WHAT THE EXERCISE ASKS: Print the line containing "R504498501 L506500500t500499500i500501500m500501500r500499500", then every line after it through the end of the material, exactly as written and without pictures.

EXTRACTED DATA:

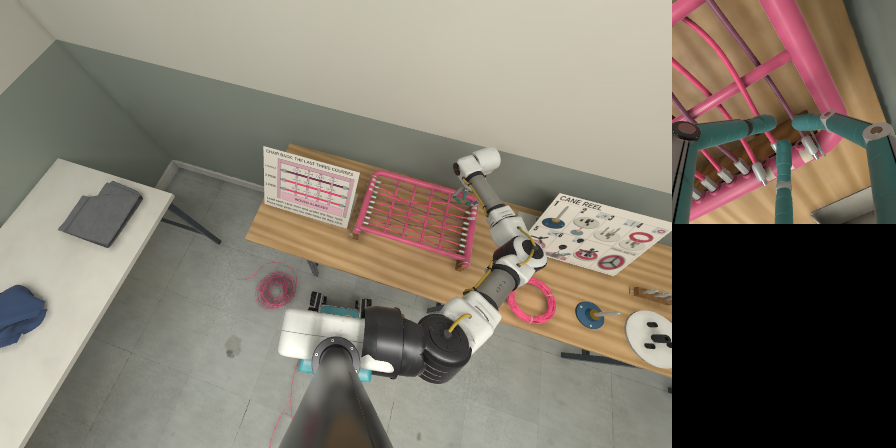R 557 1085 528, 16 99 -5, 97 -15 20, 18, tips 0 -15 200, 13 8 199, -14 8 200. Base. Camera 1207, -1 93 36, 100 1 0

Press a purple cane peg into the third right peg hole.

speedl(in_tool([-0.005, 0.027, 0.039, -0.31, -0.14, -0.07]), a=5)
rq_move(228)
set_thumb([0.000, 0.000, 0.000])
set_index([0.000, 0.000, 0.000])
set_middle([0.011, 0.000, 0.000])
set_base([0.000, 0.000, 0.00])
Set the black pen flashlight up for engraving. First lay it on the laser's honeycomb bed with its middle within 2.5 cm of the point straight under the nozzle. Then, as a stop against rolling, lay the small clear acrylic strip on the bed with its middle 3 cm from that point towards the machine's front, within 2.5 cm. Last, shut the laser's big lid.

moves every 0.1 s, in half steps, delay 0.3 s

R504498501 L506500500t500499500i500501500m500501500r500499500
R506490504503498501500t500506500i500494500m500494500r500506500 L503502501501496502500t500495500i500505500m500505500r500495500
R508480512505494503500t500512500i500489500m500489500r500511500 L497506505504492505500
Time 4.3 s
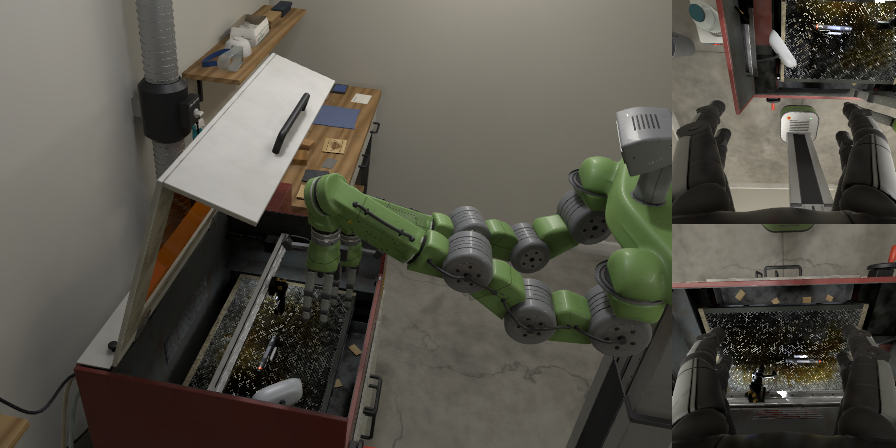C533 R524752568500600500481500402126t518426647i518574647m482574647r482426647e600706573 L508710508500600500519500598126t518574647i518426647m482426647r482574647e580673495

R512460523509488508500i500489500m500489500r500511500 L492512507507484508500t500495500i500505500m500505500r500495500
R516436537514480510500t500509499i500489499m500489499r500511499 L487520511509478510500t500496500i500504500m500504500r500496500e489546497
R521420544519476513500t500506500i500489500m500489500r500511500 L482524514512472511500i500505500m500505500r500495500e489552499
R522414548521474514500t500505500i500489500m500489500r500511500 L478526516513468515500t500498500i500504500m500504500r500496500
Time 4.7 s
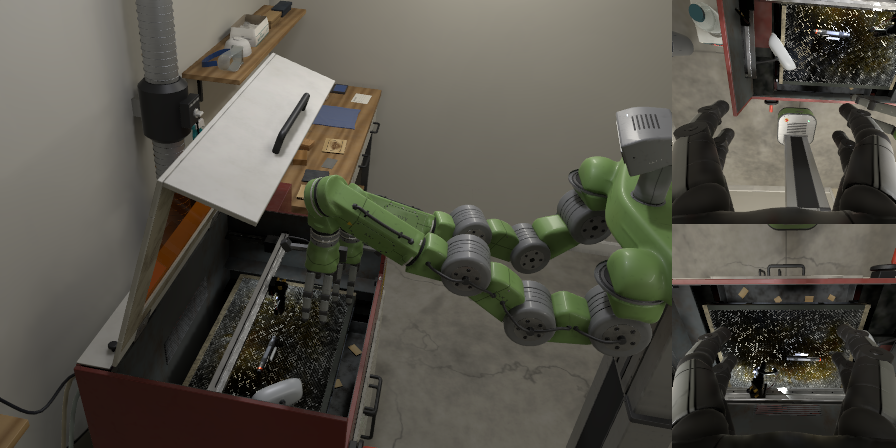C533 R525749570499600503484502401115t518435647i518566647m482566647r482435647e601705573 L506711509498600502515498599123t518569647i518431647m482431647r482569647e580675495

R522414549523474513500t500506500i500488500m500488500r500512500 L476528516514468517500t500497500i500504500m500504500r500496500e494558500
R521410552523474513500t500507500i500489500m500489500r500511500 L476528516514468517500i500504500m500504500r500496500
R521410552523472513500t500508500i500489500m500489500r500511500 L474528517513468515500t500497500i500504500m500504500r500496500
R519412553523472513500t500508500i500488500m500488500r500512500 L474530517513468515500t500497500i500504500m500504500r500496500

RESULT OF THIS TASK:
R504498501 L506500500t500499500i500501500m500501500r500499500
R506490504503498501500t500506500i500494500m500494500r500506500 L503502501501496502500t500495500i500505500m500505500r500495500
R508480512505494503500t500512500i500489500m500489500r500511500 L497506505504492505500
Time 4.3 s
C533 R524752568500600500481500402126t518426647i518574647m482574647r482426647e600706573 L508710508500600500519500598126t518574647i518426647m482426647r482574647e580673495

R512460523509488508500i500489500m500489500r500511500 L492512507507484508500t500495500i500505500m500505500r500495500
R516436537514480510500t500509499i500489499m500489499r500511499 L487520511509478510500t500496500i500504500m500504500r500496500e489546497
R521420544519476513500t500506500i500489500m500489500r500511500 L482524514512472511500i500505500m500505500r500495500e489552499
R522414548521474514500t500505500i500489500m500489500r500511500 L478526516513468515500t500498500i500504500m500504500r500496500
Time 4.7 s
C533 R525749570499600503484502401115t518435647i518566647m482566647r482435647e601705573 L506711509498600502515498599123t518569647i518431647m482431647r482569647e580675495

R522414549523474513500t500506500i500488500m500488500r500512500 L476528516514468517500t500497500i500504500m500504500r500496500e494558500
R521410552523474513500t500507500i500489500m500489500r500511500 L476528516514468517500i500504500m500504500r500496500
R521410552523472513500t500508500i500489500m500489500r500511500 L474528517513468515500t500497500i500504500m500504500r500496500
R519412553523472513500t500508500i500488500m500488500r500512500 L474530517513468515500t500497500i500504500m500504500r500496500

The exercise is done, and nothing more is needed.